Figure 4 |. Poly(ADP-ribose) polymerase 1 helps maintain the stability of replication forks.

a | Replication fork reversal and restart. Various types of replication stress-inducing agents cause replication fork reversal to stabilize stalled replication forks. Poly(ADP-ribose) polymerase 1 (PARP1) is recruited to stalled replication forks for lesion detection and repair, in coordination with the replication machinery (not shown). PARP1 stabilizes reversed forks by inhibiting the activity of ATP-dependent DNA helicase Q1 (RECQ1), which can otherwise restart the fork. Following the repair of the lesion (not shown), RECQ1 can be activated, which allows branch migration of the reversed fork (dashed arrow), thereby mediating replication restart. b | Synthetic lethality. Stalled replications forks are detected by PARP1, which recruits the nuclease meiotic recombination 11 (MRE11) to mediate fork restart through limited processing of DNA at the forks. Disengagement of MRE11 from replication forks is required for their protection, which might be mediated by breast cancer type 2 susceptibility protein (BRCA2). In the absence of BRCA2, MRE11 has unlimited access to stalled forks. In combination with PARP inhibition, which limits PARP1 control of MRE11, this results in excessive DNA degradation, which might result in fork collapse and DSB formation. As cells lacking BRCA2 are deficient in DSB repair by homologous recombination (HR), PARP1 inhibition-mediated fork collapse and DSB formation results in cellular lethality. c | Synthetic viability. Loss of PARP1 activity results in defective MRE11 recruitment. If BRCA2 activity is lost after the loss of PARP1, MRE11 accessibility is diminished at stalled replication forks and they are therefore protected from degradation. Such cells are defective in DSB repair by HR, but they are viable owing to replication fork protection.

Figure 5 |. Chromatin changes induced by poly(ADP-ribose) polymerase 1 — integrating DNA repair.

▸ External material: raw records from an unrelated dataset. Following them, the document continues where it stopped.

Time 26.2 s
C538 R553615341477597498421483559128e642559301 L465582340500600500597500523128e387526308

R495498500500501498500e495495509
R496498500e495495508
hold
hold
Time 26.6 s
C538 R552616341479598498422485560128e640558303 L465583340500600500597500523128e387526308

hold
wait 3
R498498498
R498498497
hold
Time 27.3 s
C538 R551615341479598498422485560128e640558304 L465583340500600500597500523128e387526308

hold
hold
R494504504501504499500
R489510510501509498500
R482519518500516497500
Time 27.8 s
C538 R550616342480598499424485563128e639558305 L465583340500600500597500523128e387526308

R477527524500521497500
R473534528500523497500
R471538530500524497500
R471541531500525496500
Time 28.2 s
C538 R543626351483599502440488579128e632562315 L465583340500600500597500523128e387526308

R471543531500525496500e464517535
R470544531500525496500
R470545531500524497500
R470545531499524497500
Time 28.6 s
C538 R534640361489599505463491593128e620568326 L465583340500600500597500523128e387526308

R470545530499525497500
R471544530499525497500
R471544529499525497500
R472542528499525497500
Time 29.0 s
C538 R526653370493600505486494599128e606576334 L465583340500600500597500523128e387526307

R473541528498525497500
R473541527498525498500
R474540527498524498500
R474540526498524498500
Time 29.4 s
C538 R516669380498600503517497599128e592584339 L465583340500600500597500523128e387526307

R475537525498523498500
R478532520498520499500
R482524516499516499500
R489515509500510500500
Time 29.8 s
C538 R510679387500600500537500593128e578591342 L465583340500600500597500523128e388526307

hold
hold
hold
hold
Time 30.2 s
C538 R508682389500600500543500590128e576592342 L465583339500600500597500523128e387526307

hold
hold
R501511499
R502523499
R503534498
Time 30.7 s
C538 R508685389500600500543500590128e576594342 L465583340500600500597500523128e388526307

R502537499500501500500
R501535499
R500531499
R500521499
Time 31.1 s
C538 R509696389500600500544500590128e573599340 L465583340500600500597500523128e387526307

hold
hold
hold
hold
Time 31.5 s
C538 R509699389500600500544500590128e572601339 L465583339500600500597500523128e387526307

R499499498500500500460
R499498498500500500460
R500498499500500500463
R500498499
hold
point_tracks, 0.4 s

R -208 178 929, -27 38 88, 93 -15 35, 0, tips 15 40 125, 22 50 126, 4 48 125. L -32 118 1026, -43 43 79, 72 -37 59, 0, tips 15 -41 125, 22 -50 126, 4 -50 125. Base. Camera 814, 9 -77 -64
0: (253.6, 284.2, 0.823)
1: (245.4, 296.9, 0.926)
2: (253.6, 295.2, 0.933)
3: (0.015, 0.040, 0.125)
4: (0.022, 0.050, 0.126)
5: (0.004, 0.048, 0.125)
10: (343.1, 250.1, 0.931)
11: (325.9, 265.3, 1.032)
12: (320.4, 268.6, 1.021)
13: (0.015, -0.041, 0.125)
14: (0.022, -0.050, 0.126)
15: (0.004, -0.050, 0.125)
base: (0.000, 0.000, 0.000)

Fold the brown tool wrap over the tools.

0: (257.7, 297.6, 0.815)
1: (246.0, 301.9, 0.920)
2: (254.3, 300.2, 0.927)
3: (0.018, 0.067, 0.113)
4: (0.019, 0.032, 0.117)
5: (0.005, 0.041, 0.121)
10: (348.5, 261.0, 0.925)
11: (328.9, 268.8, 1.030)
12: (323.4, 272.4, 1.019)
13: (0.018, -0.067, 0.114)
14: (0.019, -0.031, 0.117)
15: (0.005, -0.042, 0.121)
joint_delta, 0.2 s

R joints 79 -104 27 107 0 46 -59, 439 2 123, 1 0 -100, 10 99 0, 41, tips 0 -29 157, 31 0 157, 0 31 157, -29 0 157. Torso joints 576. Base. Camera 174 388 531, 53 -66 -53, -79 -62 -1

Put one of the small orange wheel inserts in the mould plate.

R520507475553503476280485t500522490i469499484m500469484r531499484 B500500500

DNA damage in the context of chromatin results in poly(ADP-ribose) polymerase 1 (PARP1) activation and autopoly(ADP)ribosylation (autoPARylation). PARP1 also PARylates histone tails, which results in chromatin relaxation and in nucleosome eviction from the DNA. This also allows the recruitment of several chromatin remodellers through their binding to PAR, which further relax chromatin to facilitate DNA repair. These chromatin remodellers include amplified in liver cancer protein 1 (ALC1), SWI/SNF-related matrix-associated actin-dependent regulator of chromatin subfamily A member 5 (SMARCA5), chromodomain helicase DNA-binding protein 2 (CHD2), which also incorporates the histone variant H3.3 into nucleosomes, and the transcription factor NR4A (a member of the nuclear orphan receptors). Conversely, repressive chromatin modifiers, such as CHD4 and Polycomb repressive complex 1 (PRC1), are also recruited to sites of DNA damage by binding to PAR. They might be recruited to inhibit transcription at flanking regions to facilitate DNA repair. RNF168, RING finger protein 168.